Special Operations forces under McChrystal’s command also engaged in raiding homes in search of Taliban suspects, angering villagers in Herat province to the point where they took up arms against the U.S. forces, according to a May 2007 story by Carlotta Gall and David E. Sanger of the New York Times.
After a series of raids by Special Operations forces in Afghanistan in late 2008 and early 2009 killed women and children, to mounting popular outrage, McChrystal’s successor as commander of JSOC, Vice Adm. William H. McRaven, ordered a temporary reduction in the rate of such commando raids in mid-February for two weeks.
However, the JSOC raids resumed at their original intensity in March. Later that month Gen. David Petraeus issued a directive putting all JSOC operations under McKiernan’s tactical command, but there has been no evidence that the change has curbed the raids by Special Operations Forces.
President Barack Obama’s National Security Adviser Gen. James Jones responded to Karzai’s demand for an end to U.S. airstrikes by saying, “We’re going to take a look at trying to make sure that we correct those things we can correct, but certainly to tie the hands of our commanders and say we’re not going to conduct air strikes, it would be imprudent.”

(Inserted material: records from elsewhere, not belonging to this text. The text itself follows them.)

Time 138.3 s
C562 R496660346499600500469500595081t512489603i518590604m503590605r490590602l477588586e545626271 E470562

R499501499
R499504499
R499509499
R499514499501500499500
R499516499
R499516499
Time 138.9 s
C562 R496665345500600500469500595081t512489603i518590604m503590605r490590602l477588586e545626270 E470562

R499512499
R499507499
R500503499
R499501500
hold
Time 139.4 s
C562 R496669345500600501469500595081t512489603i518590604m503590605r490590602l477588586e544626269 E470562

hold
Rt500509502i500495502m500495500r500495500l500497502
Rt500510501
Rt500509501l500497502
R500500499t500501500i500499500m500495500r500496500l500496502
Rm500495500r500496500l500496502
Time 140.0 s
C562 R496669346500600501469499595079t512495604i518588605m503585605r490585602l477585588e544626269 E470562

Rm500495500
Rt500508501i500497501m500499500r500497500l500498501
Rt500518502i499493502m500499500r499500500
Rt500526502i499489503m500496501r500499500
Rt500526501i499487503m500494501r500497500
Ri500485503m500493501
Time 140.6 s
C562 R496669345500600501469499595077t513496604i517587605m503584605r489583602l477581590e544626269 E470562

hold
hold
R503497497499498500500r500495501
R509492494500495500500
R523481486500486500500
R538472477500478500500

The airstrike in western Farah province that killed nearly 150 civilians last week, provoking protests by hundreds of university students in Kabul, was also ordered by Special Operations Forces.
McChrystal’s nomination to become director of the Joint Staff at the Pentagon in May 2008 was held up for months while the Senate Armed Services Committee investigated a pattern of abuse of detainees by military personnel under his command. Sixty-four service personnel assigned or attached to Special Operations units were disciplined for detainee abuse between early 2004 and the end of 2007.
Capt. Carolyn Wood, an operations officer with the 519th Military Intelligence Battalion, gave military investigators a sworn statement in 2004 in which she said she had drawn guidance for interrogation from a directive called “TF-121 IROE,” which had been given to the members of Task Force 121, a unit directly under JSOC.
However, the military refused to make that document public, despite requests from the American Civil Liberties Union and other human rights groups, protecting McChrystal from legal proceedings regarding his responsibility for detainee abuses.
He was never held accountable for those abuses, supposedly because of the secrecy of the operation of JSOC.
Although he has been linked with detainee abuses and raids that killed considerable numbers of civilians, McChrystal has not had any direct experience with the nonmilitary elements of counterinsurgency strategy.
W. Patrick Lang, formerly the defense intelligence officer for the Middle East, suggested in his blog on May 11 that the McChrystal nomination “sounds like a paradigm shift in which Obama’s policy of destroying the leadership of Al Qaeda in Afghanistan and Pakistan takes priority over everything else.”
The choice of McChrystal certainly appears to signal the administration’s readiness to continue the special ops raids and airstrikes that are generating growing Afghan opposition to the U.S. military presence.
Gareth Porter is an investigative historian and journalist specializing in U.S. national security policy. The paperback edition of his latest book, Perils of Dominance: Imbalance of Power and the Road to War in Vietnam, was published in 2006.